Political gains for Dalits in Punjab during the British Raj were significant as they were able to have their own space with formation of Adharm Mandal and Balmikisabha. The social movement eventually gave rise to their political consciousness, and they realized their bargain capacity in sharing of political power in the Punjab region in particular. The Act of 1935 laid special provisions for the Dalits. The term ‘scheduled castes’, which was used by the British Raj for this strata of society eventually became an administrative category and were entitled to benefit from special programmes of positive discrimination, which ultimately led to constitutional provisions and other safeguard measures related to Dalits in the Indian Constitution, for example, Caste Disabilities Removal Act, 1950, Protection of Civil Rights Act, 1955, The Bonded Labour System (Abolition) Act.

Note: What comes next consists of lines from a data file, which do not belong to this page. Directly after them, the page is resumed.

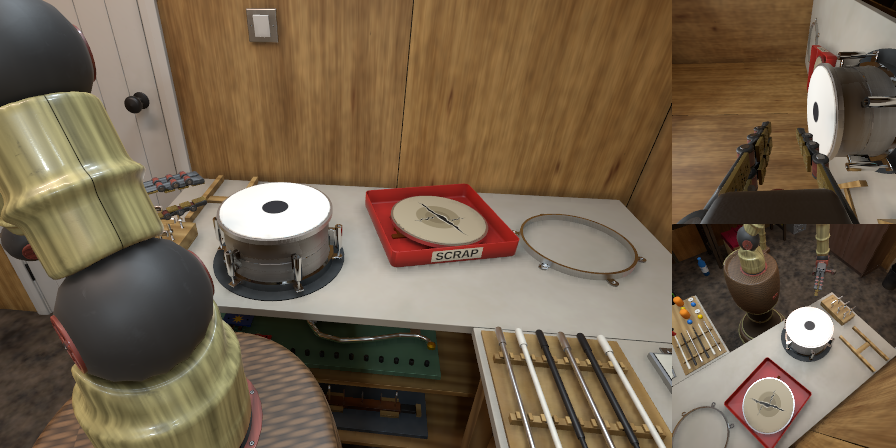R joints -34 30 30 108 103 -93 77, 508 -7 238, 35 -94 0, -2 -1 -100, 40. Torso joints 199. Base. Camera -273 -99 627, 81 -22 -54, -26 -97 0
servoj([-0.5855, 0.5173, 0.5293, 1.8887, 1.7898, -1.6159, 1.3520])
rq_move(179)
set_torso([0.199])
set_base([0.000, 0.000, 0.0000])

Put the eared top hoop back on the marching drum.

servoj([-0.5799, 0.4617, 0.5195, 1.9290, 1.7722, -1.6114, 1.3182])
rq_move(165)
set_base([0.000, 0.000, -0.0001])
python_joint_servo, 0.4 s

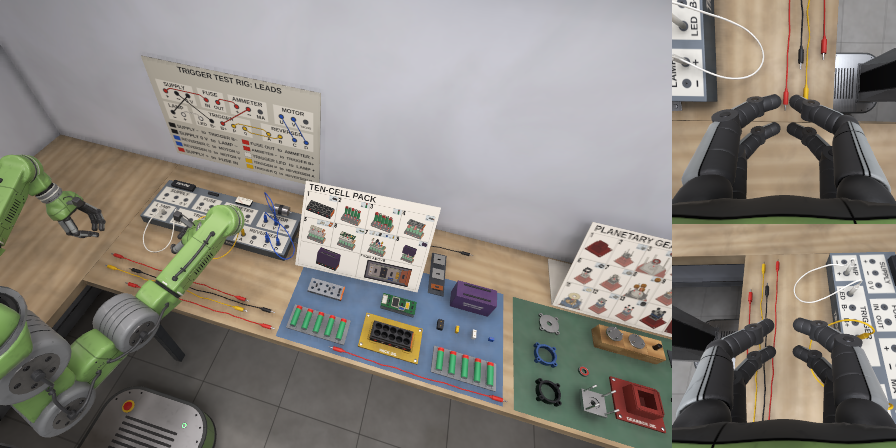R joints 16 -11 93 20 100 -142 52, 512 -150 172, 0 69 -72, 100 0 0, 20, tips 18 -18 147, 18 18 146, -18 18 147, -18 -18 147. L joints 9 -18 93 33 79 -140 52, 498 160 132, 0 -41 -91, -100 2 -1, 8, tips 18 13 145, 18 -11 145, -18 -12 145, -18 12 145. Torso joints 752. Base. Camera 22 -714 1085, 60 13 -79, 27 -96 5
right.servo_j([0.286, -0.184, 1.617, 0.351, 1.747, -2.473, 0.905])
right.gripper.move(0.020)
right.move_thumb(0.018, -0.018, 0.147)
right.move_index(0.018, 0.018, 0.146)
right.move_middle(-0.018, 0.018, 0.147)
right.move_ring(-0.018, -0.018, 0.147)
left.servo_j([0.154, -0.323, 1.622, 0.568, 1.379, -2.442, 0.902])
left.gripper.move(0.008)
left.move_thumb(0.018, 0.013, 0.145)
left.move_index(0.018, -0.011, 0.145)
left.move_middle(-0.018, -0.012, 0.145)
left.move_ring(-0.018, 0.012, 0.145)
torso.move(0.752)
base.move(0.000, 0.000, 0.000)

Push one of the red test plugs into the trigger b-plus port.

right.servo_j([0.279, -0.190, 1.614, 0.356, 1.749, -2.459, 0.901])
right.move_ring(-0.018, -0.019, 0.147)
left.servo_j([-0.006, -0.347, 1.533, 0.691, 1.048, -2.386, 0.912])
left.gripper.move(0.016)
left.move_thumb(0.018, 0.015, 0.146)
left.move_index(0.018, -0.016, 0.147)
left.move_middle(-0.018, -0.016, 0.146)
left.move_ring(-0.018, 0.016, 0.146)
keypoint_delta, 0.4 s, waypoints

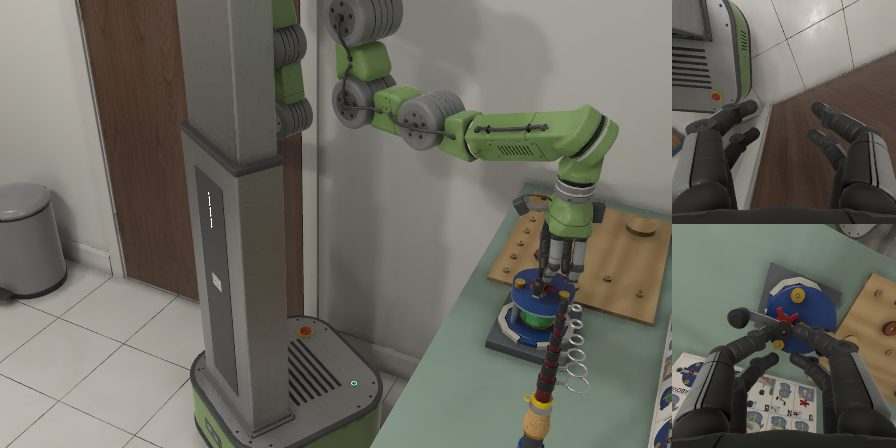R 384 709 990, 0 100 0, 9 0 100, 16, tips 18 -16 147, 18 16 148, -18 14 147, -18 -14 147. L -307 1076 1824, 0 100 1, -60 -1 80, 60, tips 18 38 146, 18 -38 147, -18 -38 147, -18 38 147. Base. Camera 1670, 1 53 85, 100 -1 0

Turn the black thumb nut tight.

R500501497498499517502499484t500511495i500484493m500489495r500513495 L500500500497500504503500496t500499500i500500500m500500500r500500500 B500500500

Political Participation of Dalits of Punjab in Post-Independent India
To improve political participation and well-being of the SCs and STs, various affirmative action policies for SCs and STs have been instituted in the Indian Constitution—political reservation is one among such policies. The Indian Constitution mandates representation for SCs and STs in the lower house of the Parliament (the national legislative Assembly) and the state legislative assemblies. Additionally, the 73rd and 74th Amendments of 1993 mandated representation for SCs and STs at a more local level of government. The seats for SCs and STs are set aside in proportion to their respective share of the total population in the state or part of the state. Only members of the SCs and STs may stand for election in constituencies that have been reserved for SCs and STs, but voters of all social groups in the territorial constituency get to vote regardless of whether their constituency is reserved.

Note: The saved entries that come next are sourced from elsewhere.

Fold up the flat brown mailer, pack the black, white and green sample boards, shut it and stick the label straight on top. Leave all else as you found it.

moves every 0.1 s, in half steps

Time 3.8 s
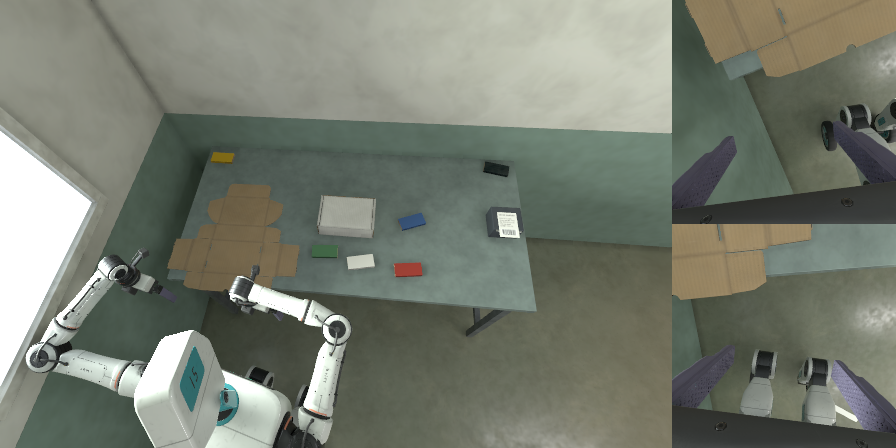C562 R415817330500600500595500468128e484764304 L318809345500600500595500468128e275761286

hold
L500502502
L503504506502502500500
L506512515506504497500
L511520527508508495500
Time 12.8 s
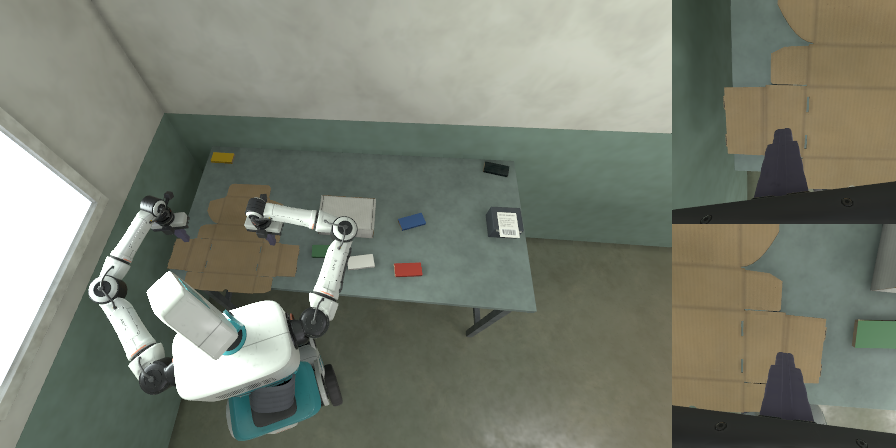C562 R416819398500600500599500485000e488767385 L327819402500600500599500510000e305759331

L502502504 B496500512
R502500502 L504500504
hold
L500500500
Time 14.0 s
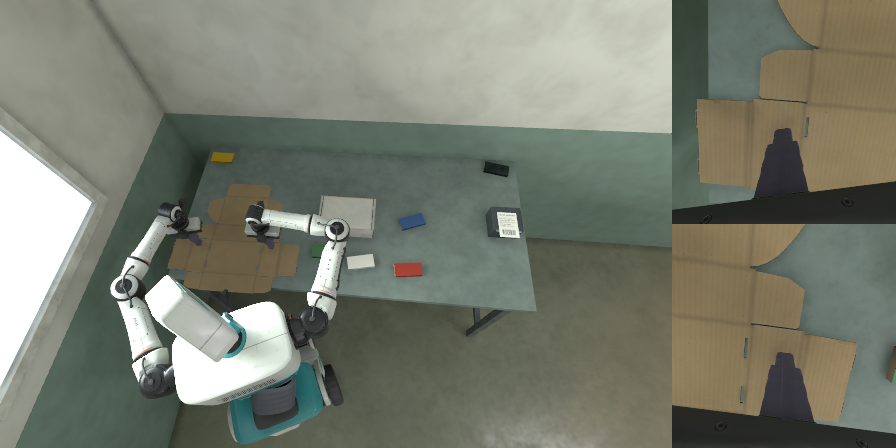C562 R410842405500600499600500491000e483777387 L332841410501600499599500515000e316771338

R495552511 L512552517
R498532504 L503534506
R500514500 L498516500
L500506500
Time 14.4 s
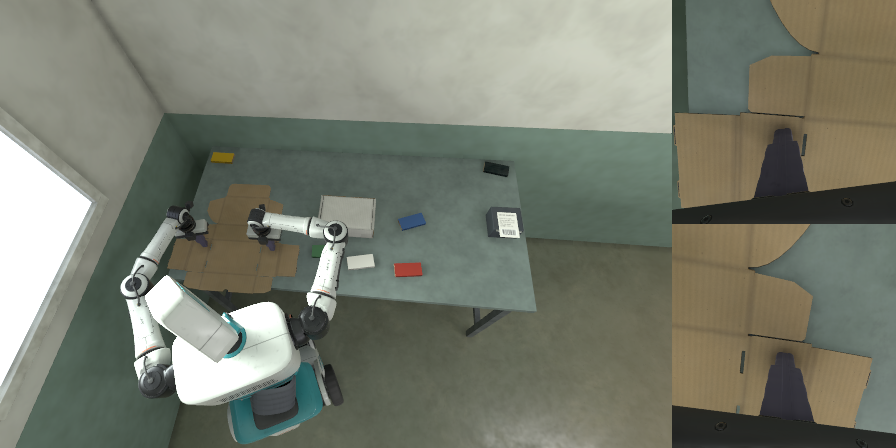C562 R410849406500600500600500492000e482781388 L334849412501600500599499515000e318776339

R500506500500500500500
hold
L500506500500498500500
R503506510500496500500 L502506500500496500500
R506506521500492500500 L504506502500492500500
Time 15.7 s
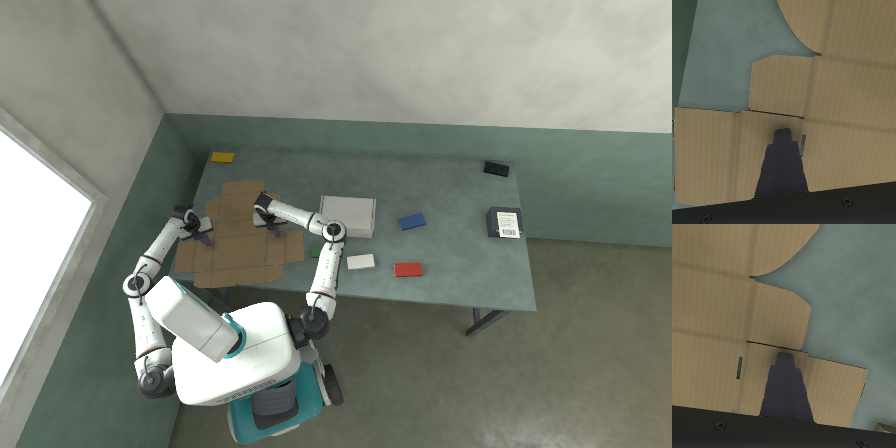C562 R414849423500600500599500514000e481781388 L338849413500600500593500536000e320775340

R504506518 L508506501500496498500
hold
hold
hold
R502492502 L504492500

In order to understand participation of Dalits of Punjab in post-independent era, it is important to understand the demographic profile of Punjab, caste division within Dalits in Punjab, Parliamentary and Assembly constituencies in Punjab, seats in the Assembly and reservation status of Punjab and Parliamentary seats of Punjab. The erstwhile Patiala and East Punjab States Union was formed on 15 July 1948 by merging eight princely states of East Punjab. The state legislature was bicameral, comprising the Vidhan Sabha (lower house) and Vidhan Parishad (upper house). In 1956, the state was reorganized and renamed Punjab. The strength of the Vidhan Parishad of the newly formed state was enhanced from 40 seats to 46 and then 51 in 1957. Punjab was trifurcated in 1966 to form Haryana, Himachal Pradesh and the present-day Punjab. The Vidhan Parishad was reduced to 40 seats, and the Vidhan Sabha was expanded to 104 seats. The Vidhan Parishad was abolished on 1 January 1970. Therefore, Punjab has a unicameral legislature now. The Punjab Legislative Assembly or the Vidhan Sabha has 117 members today. There are a total 22 districts in Punjab. Ludhiana is the largest district of Punjab, both by area and by population according to Census 2011, and population-wise, Barnala is the smallest district of Punjab. On the basis of delimitation of 1976, seats reserved for SCs for Assembly elections were 29, and, later, the number of reserved seats for SC category went up to 34 on the basis of delimitation order of 2008, and Lok Sabha seats went up to 4 from 3.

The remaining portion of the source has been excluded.